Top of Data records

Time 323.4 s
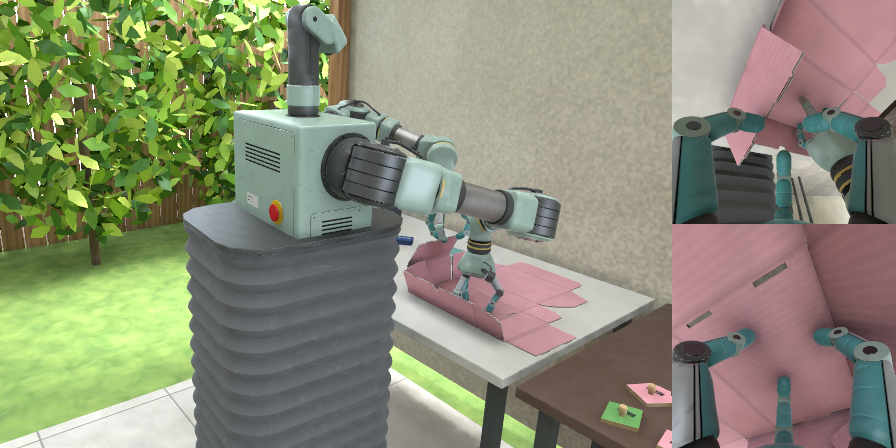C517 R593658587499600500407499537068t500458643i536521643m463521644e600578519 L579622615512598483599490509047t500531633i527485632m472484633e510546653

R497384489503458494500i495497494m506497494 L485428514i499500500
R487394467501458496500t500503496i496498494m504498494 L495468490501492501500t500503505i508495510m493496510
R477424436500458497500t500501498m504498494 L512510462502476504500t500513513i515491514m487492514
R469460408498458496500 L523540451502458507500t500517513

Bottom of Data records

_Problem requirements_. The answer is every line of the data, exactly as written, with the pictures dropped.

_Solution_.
Time 323.4 s
C517 R593658587499600500407499537068t500458643i536521643m463521644e600578519 L579622615512598483599490509047t500531633i527485632m472484633e510546653

R497384489503458494500i495497494m506497494 L485428514i499500500
R487394467501458496500t500503496i496498494m504498494 L495468490501492501500t500503505i508495510m493496510
R477424436500458497500t500501498m504498494 L512510462502476504500t500513513i515491514m487492514
R469460408498458496500 L523540451502458507500t500517513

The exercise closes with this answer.